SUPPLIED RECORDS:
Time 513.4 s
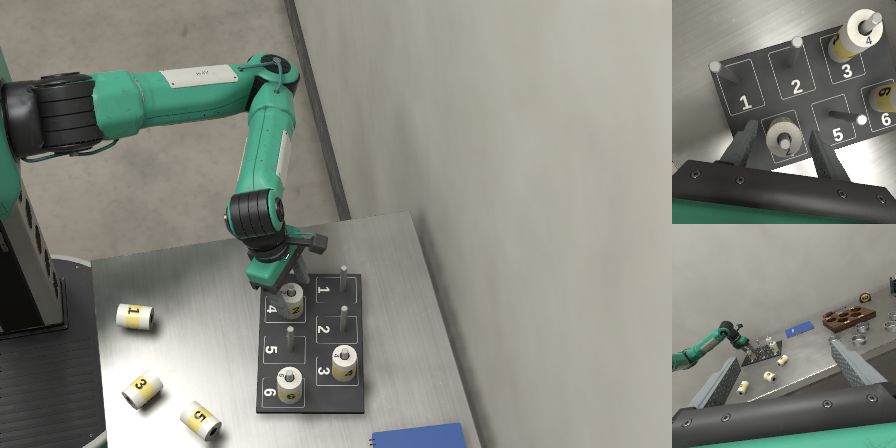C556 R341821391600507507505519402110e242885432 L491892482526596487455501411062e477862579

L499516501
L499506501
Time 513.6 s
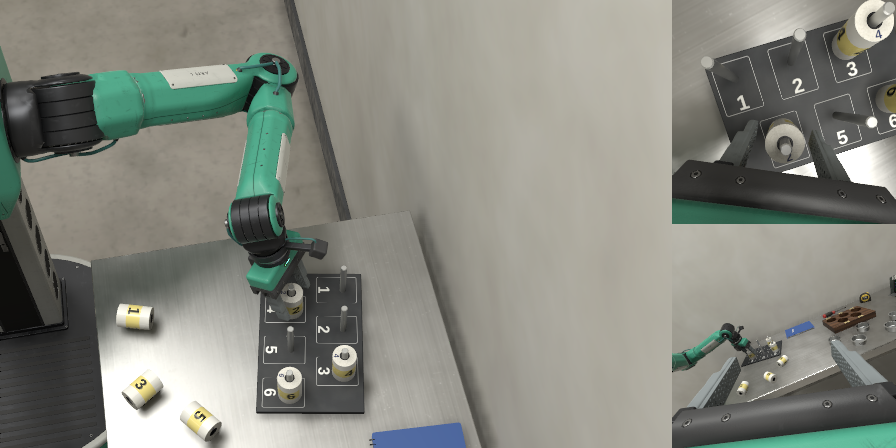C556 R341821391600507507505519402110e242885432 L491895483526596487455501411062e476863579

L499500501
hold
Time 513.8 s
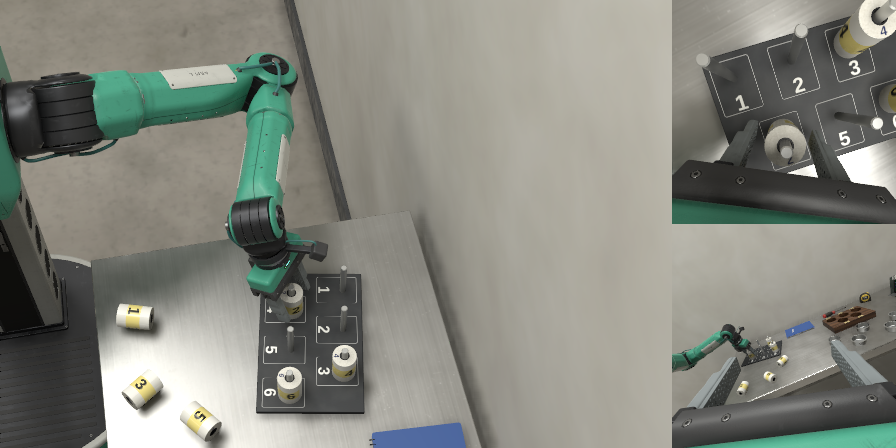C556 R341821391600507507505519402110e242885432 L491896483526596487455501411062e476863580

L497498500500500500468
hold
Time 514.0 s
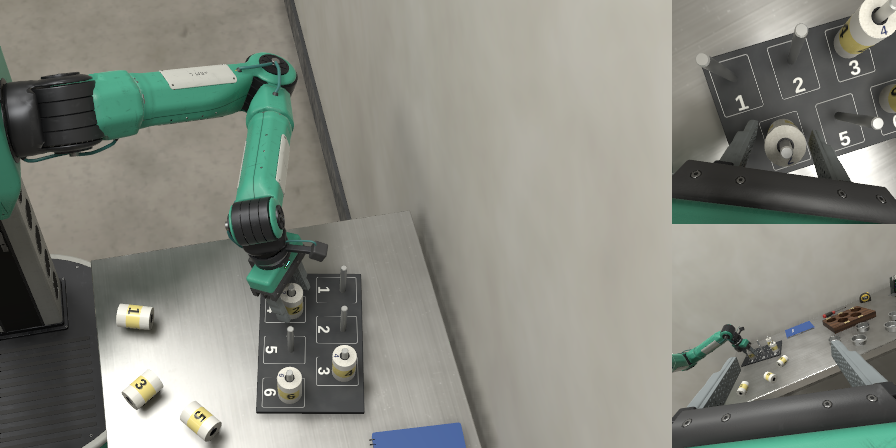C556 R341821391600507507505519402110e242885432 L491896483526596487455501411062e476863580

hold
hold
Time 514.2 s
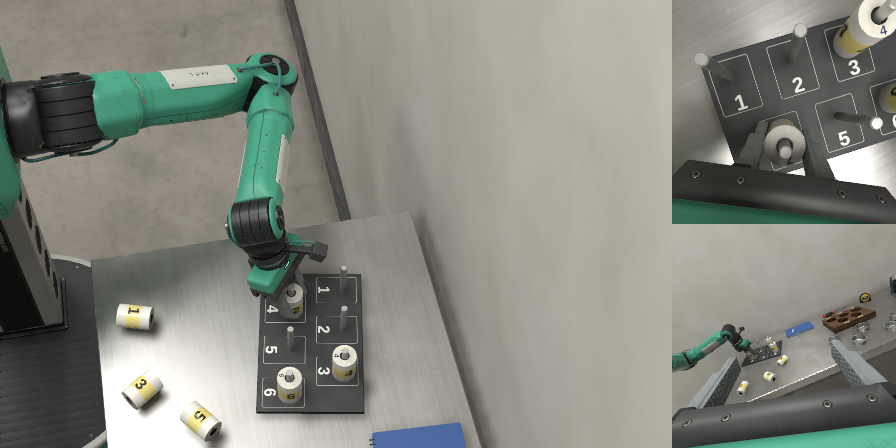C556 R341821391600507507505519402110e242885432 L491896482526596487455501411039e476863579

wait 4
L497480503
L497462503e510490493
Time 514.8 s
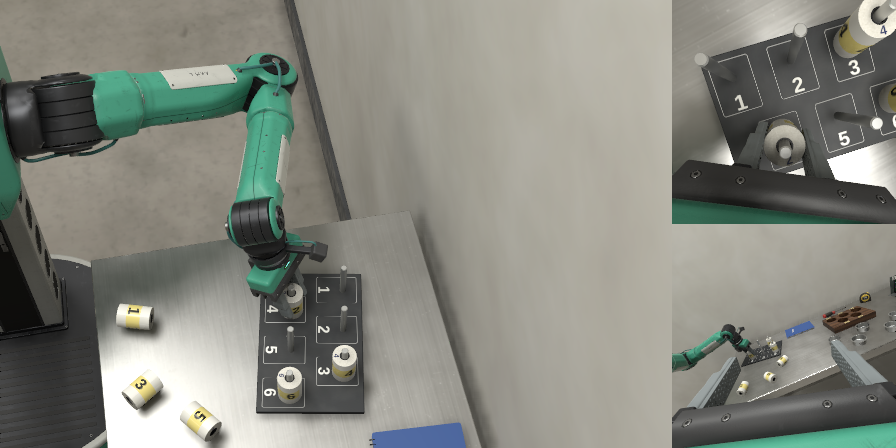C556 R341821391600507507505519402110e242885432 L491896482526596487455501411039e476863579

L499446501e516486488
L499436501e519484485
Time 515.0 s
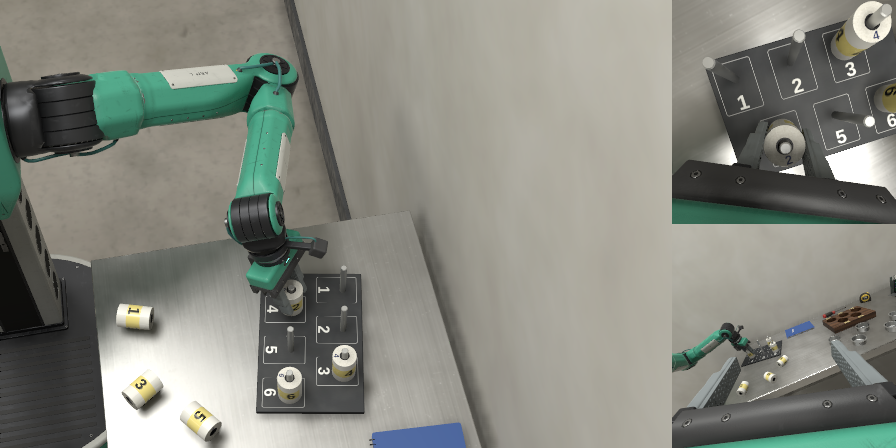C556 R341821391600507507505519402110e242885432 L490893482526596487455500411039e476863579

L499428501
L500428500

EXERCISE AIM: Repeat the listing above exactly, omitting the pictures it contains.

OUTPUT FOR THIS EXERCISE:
Time 513.4 s
C556 R341821391600507507505519402110e242885432 L491892482526596487455501411062e477862579

L499516501
L499506501
Time 513.6 s
C556 R341821391600507507505519402110e242885432 L491895483526596487455501411062e476863579

L499500501
hold
Time 513.8 s
C556 R341821391600507507505519402110e242885432 L491896483526596487455501411062e476863580

L497498500500500500468
hold
Time 514.0 s
C556 R341821391600507507505519402110e242885432 L491896483526596487455501411062e476863580

hold
hold
Time 514.2 s
C556 R341821391600507507505519402110e242885432 L491896482526596487455501411039e476863579

wait 4
L497480503
L497462503e510490493
Time 514.8 s
C556 R341821391600507507505519402110e242885432 L491896482526596487455501411039e476863579

L499446501e516486488
L499436501e519484485
Time 515.0 s
C556 R341821391600507507505519402110e242885432 L490893482526596487455500411039e476863579

L499428501
L500428500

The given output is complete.